Cuando la chiquilla cumplió cinco años, los abuelos le organizaron una fiesta en el parque situado frente a su casa y que sabían que a la niña le encantaba. Adornaron con globos de colores, contrataron un payaso, una animadora de eventos e invitaron a toda la familia y amigos con los que contaban. El día estaba soleado sin rastro de nubes, perfecto para la ocasión. 

El momento del pastel llegó. María agarró a su nietecita de la mano y le pidió que la acompañara a la casa por los platos pasteleros que había olvidado en la cocina. En realidad, quería ir por el regalo especial que tenía guardado para dárselo una vez que soplara las velas. Su nieta, parlanchina y jovial como se caracterizaba, iba dando de brinquitos sin soltar la mano de su abuelita. Hugo sabía esto y se quedó en la fiesta haciendo espacio en la mesa junto al pastel. Su sonrisa parecía salirse de su rostro. Veía a toda aquella gente que los estimaba y a quienes ellos apreciaban, agradeciendo a la vida por permitirle disfrutar un momento como ese, cuando un rechinido de llantas se escuchó cerca del parque. 

Ayer que regresábamos del panteón se habían cumplido tres años de su partida. Fuimos a cambiar las flores de la tumba donde descansaba su diosa, su amada esposa, y a renovar los peluches que yacían sobre la diminuta sepultura que la acompañaba a su lado derecho, tal y como se despidieron de esta vida agarradas de la mano. Después de «platicarles» lo que había sucedido con la supuesta llamada del banco, Hugo sonrió avergonzado de haber sido víctima de tal ardid y dobló su brazo para que yo me aferrara de él. 
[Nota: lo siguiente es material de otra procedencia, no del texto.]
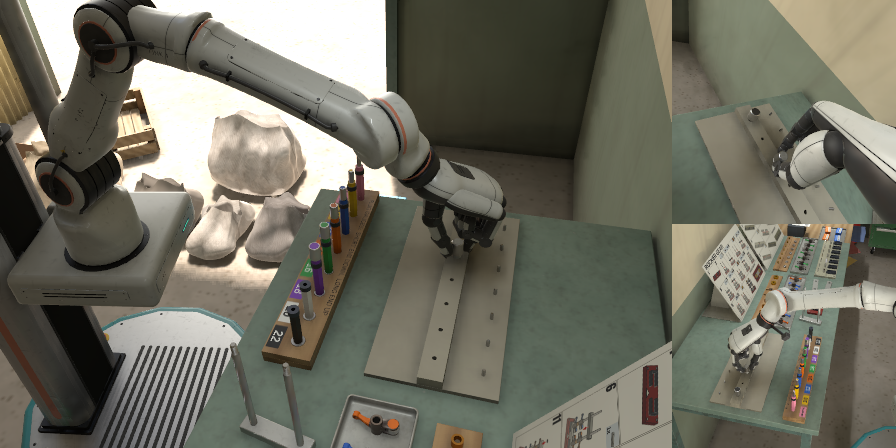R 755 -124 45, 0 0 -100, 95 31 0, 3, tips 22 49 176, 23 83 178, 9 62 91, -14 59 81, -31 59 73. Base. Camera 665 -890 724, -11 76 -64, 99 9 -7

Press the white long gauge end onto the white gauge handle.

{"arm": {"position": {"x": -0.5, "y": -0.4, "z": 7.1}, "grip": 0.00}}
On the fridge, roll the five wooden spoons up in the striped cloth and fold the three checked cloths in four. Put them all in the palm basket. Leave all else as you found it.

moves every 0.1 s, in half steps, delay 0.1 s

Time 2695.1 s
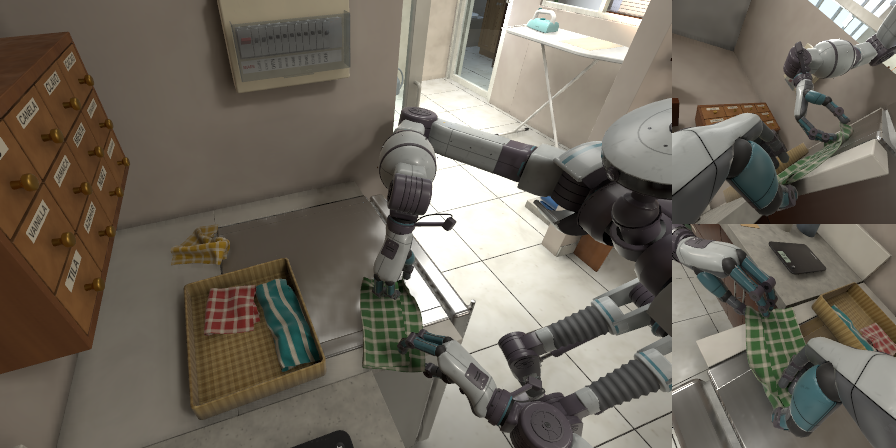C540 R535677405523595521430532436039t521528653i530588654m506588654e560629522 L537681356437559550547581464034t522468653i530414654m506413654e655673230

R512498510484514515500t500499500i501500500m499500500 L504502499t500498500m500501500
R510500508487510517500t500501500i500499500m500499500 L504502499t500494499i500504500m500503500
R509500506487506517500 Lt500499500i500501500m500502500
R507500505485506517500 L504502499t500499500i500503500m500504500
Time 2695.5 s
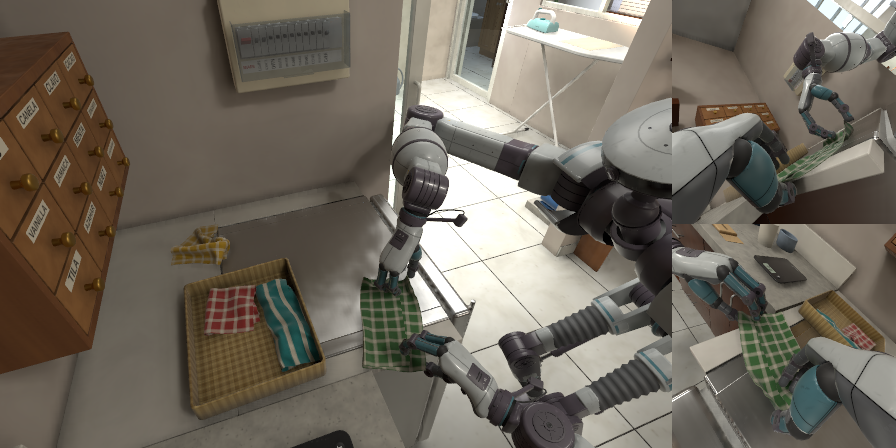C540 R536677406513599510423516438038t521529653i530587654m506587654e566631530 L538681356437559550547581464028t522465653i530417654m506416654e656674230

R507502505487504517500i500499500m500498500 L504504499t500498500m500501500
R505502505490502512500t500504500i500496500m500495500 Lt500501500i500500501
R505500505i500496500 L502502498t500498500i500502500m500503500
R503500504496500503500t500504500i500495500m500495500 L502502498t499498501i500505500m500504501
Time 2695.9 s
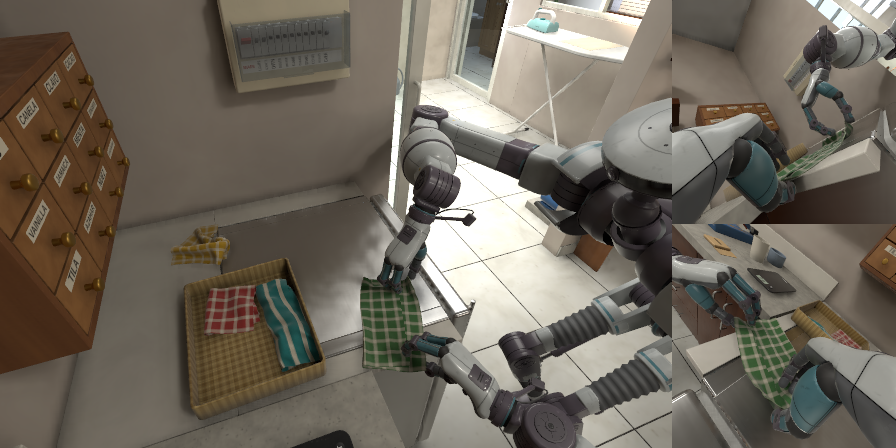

Les mandamos un beso de despedida y comenzábamos a caminar cuando volvió a sorprenderme: «Te aseguro que están bien, porque vinieron a esta vida para mostrarme que no todo podía ser tan malo como varias veces creí. ¿Sabías que, en mi juventud, estuve a punto de suicidarme en varias ocasiones?». Me detuve en seco, no tenía idea. «Con ellas aprendí que, para poder valorar la luz, se debe conocer a fondo la oscuridad». Y con esta frase retomamos nuestro paso mientras yo sentía que mis mejillas se humedecían por toda la tristeza, la frustración y la rabia que se revolvían dentro de mí. Me quedaba claro que él estaba destrozado, que la partida de su diosa y, no se diga de su pequeña luciérnaga, como le decía a su nietecita, lo habían devastado. Pese a eso, otra vez se levantaba de entre los escombros y encontraba el aprendizaje que, de alguna manera, lo impulsaba a seguir adelante. ¡Cuánto lo idolatraba! No solo me aferré a su brazo, sino que intenté afianzarme a su grandeza y agradecí poder transitar este suplicio al lado de él: mi héroe, mi guía… mi padre.